Oh Lord. Call the authorities...
As someone who has had mostly crappy family relationships, I think it's a nice story.
I suspect you have never worked at an amusement park before, Vater.
It's not THAT big of a deal, I suppose. Perhaps this story would have been a lot shorter if he had fell out. lolLast edited by LostKause, Thursday, June 21, 2012 11:56 AM
No, I haven't, and I'd like to think that even if I had, I wouldn't single that tidbit out of the story as something worth commenting on. But then I forget that as coaster enthusiasts, we should focus on everything but the enthusiasm for coasters.

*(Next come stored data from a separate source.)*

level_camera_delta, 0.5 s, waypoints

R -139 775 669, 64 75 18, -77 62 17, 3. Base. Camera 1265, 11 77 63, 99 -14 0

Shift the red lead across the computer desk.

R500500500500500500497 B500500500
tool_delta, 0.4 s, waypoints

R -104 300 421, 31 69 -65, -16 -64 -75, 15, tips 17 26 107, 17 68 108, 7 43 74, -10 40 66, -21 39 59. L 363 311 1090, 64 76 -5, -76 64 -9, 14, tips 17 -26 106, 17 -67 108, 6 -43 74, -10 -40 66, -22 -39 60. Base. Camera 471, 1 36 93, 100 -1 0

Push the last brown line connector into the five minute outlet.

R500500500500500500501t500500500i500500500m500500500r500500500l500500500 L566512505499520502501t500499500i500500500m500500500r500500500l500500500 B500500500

I thought the story was really nice, too. I've been fortunate to have a close relationship with my folks, so the thought I had while reading it was that I hope my kids and I are that close when we're older. And just as importantly, that I'm not divorced...Last edited by Vater, Thursday, June 21, 2012 12:27 PM
It's not THAT big of a deal, I suppose. Perhaps this story would have been a lot shorter if he had fell out. lol
There are so many times that I read comments on this site and think to myself, "I shouldn't laugh...that's so wrong..." and then I laugh anyway. This was one of those. Here I was, all feeling mushy and sentimental and wanting to buy this book, and then I start reading the comments...
"Look at us spinning out in the madness of a roller coaster" - Dave Matthews Band
Father-son stories get to me every time. Like you, Jeff, a background of mostly crappy family relationships probably fuels this, but I found it pretty touching. It can be difficult, to say the least, for a father to find ways to connect to a son he is terrified of losing contact with after going through a divorce, and I think this is actually a solution my brain would come up with if put into the same situation.
I'm the opposite. Father /Son stories piss me off because of my crappy non-relationship with my father. I have issues, I suppose. lol
Mine has never been great, which was kind of my point. I'm happy to see others have a better experience, especially in those negative circumstances. I feel even more strongly as I try to be a good dad.